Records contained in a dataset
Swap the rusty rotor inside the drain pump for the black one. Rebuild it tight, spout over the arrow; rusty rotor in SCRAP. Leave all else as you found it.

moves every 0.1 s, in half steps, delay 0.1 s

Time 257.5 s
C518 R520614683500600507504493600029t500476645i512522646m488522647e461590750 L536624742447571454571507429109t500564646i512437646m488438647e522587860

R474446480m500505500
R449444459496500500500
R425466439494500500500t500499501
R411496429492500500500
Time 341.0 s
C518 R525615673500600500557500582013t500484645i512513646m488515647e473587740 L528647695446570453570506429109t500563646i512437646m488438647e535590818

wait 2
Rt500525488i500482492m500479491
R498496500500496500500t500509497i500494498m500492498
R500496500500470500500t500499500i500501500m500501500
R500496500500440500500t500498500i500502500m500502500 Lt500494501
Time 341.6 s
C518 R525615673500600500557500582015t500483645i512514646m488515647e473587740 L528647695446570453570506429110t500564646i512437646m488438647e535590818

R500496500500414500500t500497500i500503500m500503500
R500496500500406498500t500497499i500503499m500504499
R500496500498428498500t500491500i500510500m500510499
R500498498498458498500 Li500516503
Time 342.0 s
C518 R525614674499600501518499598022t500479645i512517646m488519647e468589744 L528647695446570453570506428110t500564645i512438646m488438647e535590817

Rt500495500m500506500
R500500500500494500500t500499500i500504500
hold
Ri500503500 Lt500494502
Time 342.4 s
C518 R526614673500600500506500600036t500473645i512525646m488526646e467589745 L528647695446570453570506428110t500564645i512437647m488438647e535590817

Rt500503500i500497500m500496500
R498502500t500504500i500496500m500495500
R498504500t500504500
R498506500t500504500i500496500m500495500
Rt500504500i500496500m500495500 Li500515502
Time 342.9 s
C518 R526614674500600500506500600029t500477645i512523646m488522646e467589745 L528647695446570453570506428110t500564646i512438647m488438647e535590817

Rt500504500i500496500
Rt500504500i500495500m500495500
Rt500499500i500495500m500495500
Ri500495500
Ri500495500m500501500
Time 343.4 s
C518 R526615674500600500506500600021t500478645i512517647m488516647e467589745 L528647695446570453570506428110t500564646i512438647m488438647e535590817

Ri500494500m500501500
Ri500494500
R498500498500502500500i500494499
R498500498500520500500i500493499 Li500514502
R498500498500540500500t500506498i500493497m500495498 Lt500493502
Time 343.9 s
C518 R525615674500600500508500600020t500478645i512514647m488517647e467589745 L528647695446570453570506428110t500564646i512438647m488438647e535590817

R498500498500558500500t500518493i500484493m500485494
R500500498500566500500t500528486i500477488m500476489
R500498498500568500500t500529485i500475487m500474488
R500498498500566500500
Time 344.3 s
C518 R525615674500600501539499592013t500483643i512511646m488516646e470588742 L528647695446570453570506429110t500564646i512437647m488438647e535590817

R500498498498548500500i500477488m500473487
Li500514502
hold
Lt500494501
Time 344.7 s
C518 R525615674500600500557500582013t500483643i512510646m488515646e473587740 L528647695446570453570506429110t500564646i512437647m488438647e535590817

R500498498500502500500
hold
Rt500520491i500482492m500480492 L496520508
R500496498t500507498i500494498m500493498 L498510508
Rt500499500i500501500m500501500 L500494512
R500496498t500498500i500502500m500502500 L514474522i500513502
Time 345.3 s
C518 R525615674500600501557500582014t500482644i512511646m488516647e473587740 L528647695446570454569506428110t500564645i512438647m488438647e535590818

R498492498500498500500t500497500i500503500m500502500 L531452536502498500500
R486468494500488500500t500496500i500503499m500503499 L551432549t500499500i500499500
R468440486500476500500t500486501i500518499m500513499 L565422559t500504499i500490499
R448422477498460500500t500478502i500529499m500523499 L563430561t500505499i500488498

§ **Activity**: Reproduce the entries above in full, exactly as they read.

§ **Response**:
Swap the rusty rotor inside the drain pump for the black one. Rebuild it tight, spout over the arrow; rusty rotor in SCRAP. Leave all else as you found it.

moves every 0.1 s, in half steps, delay 0.1 s

Time 257.5 s
C518 R520614683500600507504493600029t500476645i512522646m488522647e461590750 L536624742447571454571507429109t500564646i512437646m488438647e522587860

R474446480m500505500
R449444459496500500500
R425466439494500500500t500499501
R411496429492500500500
Time 341.0 s
C518 R525615673500600500557500582013t500484645i512513646m488515647e473587740 L528647695446570453570506429109t500563646i512437646m488438647e535590818

wait 2
Rt500525488i500482492m500479491
R498496500500496500500t500509497i500494498m500492498
R500496500500470500500t500499500i500501500m500501500
R500496500500440500500t500498500i500502500m500502500 Lt500494501
Time 341.6 s
C518 R525615673500600500557500582015t500483645i512514646m488515647e473587740 L528647695446570453570506429110t500564646i512437646m488438647e535590818

R500496500500414500500t500497500i500503500m500503500
R500496500500406498500t500497499i500503499m500504499
R500496500498428498500t500491500i500510500m500510499
R500498498498458498500 Li500516503
Time 342.0 s
C518 R525614674499600501518499598022t500479645i512517646m488519647e468589744 L528647695446570453570506428110t500564645i512438646m488438647e535590817

Rt500495500m500506500
R500500500500494500500t500499500i500504500
hold
Ri500503500 Lt500494502
Time 342.4 s
C518 R526614673500600500506500600036t500473645i512525646m488526646e467589745 L528647695446570453570506428110t500564645i512437647m488438647e535590817

Rt500503500i500497500m500496500
R498502500t500504500i500496500m500495500
R498504500t500504500
R498506500t500504500i500496500m500495500
Rt500504500i500496500m500495500 Li500515502
Time 342.9 s
C518 R526614674500600500506500600029t500477645i512523646m488522646e467589745 L528647695446570453570506428110t500564646i512438647m488438647e535590817

Rt500504500i500496500
Rt500504500i500495500m500495500
Rt500499500i500495500m500495500
Ri500495500
Ri500495500m500501500
Time 343.4 s
C518 R526615674500600500506500600021t500478645i512517647m488516647e467589745 L528647695446570453570506428110t500564646i512438647m488438647e535590817

Ri500494500m500501500
Ri500494500
R498500498500502500500i500494499
R498500498500520500500i500493499 Li500514502
R498500498500540500500t500506498i500493497m500495498 Lt500493502
Time 343.9 s
C518 R525615674500600500508500600020t500478645i512514647m488517647e467589745 L528647695446570453570506428110t500564646i512438647m488438647e535590817

R498500498500558500500t500518493i500484493m500485494
R500500498500566500500t500528486i500477488m500476489
R500498498500568500500t500529485i500475487m500474488
R500498498500566500500
Time 344.3 s
C518 R525615674500600501539499592013t500483643i512511646m488516646e470588742 L528647695446570453570506429110t500564646i512437647m488438647e535590817

R500498498498548500500i500477488m500473487
Li500514502
hold
Lt500494501
Time 344.7 s
C518 R525615674500600500557500582013t500483643i512510646m488515646e473587740 L528647695446570453570506429110t500564646i512437647m488438647e535590817

R500498498500502500500
hold
Rt500520491i500482492m500480492 L496520508
R500496498t500507498i500494498m500493498 L498510508
Rt500499500i500501500m500501500 L500494512
R500496498t500498500i500502500m500502500 L514474522i500513502
Time 345.3 s
C518 R525615674500600501557500582014t500482644i512511646m488516647e473587740 L528647695446570454569506428110t500564645i512438647m488438647e535590818

R498492498500498500500t500497500i500503500m500502500 L531452536502498500500
R486468494500488500500t500496500i500503499m500503499 L551432549t500499500i500499500
R468440486500476500500t500486501i500518499m500513499 L565422559t500504499i500490499
R448422477498460500500t500478502i500529499m500523499 L563430561t500505499i500488498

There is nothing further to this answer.